Dissertation: Towards more accurate environmental prediction – research reveals the underlying structures behind air pollution and weather
Environmental data, such as air pollutant concentrations, temperatures, and precipitation levels, are collected simultaneously from thousands of measurement stations around the world. The statistical analysis of these large datasets is exceptionally challenging, as modeling must account for both the dependencies between variables and complex spatial and temporal structures.
- Ozone is a good example of a harmful air pollutant whose formation is a multi-stage phenomenon. It does not arise directly from emissions, but forms through the combined effect of combustion-related emissions and sunlight in complex chemical reactions. The amount of emissions and sunlight is in turn strongly influenced by the season, geographic region, and several other weather-related variables.
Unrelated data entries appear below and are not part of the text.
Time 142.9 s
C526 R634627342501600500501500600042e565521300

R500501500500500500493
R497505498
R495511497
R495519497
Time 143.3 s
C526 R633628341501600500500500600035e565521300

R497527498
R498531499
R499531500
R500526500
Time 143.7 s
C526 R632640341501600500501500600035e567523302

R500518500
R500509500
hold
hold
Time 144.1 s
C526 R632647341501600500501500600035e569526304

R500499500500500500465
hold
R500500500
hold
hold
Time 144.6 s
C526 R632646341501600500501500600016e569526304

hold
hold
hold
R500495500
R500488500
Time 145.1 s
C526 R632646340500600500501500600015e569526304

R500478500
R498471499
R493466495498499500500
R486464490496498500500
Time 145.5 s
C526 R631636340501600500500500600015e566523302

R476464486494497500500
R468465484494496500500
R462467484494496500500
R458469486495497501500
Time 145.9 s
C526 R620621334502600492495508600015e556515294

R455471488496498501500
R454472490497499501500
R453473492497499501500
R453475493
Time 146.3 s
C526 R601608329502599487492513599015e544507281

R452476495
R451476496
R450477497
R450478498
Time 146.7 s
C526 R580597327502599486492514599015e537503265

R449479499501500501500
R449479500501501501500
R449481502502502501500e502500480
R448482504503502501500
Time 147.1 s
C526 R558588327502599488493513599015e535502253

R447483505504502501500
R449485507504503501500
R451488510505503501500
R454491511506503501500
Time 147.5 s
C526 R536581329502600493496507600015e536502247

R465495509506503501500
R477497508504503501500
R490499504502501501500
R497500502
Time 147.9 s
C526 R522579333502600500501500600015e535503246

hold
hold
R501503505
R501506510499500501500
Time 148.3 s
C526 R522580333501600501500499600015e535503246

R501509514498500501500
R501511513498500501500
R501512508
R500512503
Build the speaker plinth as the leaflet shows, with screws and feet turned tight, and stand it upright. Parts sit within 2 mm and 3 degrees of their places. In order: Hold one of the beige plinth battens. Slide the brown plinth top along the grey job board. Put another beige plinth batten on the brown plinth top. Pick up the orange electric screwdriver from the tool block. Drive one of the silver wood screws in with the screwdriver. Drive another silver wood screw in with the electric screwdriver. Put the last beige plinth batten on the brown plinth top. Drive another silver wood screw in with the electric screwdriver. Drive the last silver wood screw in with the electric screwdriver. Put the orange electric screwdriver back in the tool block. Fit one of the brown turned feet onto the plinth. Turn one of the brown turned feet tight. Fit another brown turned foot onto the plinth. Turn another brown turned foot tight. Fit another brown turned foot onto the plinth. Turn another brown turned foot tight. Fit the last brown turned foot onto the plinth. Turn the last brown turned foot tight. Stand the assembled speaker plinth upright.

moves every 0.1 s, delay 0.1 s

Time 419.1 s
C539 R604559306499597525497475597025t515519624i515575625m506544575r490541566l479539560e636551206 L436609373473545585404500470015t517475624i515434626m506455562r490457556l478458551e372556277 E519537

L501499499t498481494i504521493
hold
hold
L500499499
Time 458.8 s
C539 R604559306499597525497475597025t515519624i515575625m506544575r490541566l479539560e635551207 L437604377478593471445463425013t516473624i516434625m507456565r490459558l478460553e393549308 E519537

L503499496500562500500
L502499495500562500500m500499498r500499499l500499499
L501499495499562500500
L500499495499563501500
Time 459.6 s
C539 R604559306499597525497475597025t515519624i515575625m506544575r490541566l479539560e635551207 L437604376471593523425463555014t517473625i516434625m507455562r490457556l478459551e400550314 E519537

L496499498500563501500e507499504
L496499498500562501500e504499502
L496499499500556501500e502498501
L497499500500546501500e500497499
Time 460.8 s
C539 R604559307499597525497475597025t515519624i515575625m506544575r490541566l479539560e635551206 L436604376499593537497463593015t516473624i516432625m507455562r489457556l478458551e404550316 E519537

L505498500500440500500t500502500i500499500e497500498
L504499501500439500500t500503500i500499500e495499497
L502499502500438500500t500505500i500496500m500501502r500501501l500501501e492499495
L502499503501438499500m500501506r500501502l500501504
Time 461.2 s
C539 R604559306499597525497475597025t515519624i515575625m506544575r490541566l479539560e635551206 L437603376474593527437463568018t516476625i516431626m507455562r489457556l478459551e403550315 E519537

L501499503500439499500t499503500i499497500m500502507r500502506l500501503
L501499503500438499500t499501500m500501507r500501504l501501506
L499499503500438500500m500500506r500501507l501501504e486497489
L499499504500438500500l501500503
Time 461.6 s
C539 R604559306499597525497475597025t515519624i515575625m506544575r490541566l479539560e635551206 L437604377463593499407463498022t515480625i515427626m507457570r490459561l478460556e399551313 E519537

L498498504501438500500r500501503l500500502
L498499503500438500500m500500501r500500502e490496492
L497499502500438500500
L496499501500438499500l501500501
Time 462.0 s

Therefore, when modeling and predicting ozone concentrations, it is important to take all of these underlying factors into account, explains Doctoral Researcher Mika Sipilä from the University of Jyväskylä.
The method revealed familiar phenomena in a new way
Doctoral Researcher Mika Sipilä developed machine learning based methods in his statistics dissertation that searched for statistically independent latent variables underlying the data. Together, these latent variables capture all the essential information from the observed data. A key strength of the methods is that they leverage the spatial and temporal structure of the data to identify latent variables – something that has previously been a theoretically very difficult problem in the context of nonlinear modeling.
- From air pollution and weather data, the method succeeded in identifying three easily interpretable latent components. One described combustion-related emissions, another precipitation and humidity, and the third the photochemical process triggered by sunlight in which ozone is formed. Therefore, the method was able to automatically discover structures in the data that closely match current scientific understanding of the phenomena underlying air pollution and weather, explains Sipilä.
Latent variables enhance forecasting
The developed methods can be used to predict the values of observed variables both into the future and for locations where no measurement stations exist.
- Because the latent variables are independent of one another, they can be modeled individually, which makes predicting computationally efficient, while still enabling highly accurate results, clarifies Sipilä.
The public defense of FM Mika Sipilä’s doctoral dissertation in statistics, “Identifiable variational autoencoders for modeling spatial and spatio-temporal data“ will be held on 15 May 2026 at 12:00 in Agora Auditorium 3. The opponent is Professor Andreas Artemiou (University of Limassol) and the custos is Assistant Professor Sara Taskinen (University of Jyväskylä). The defense will be held in English.
The dissertation is available online at: https://urn.fi/URN:ISBN:978-952-86-1479-1.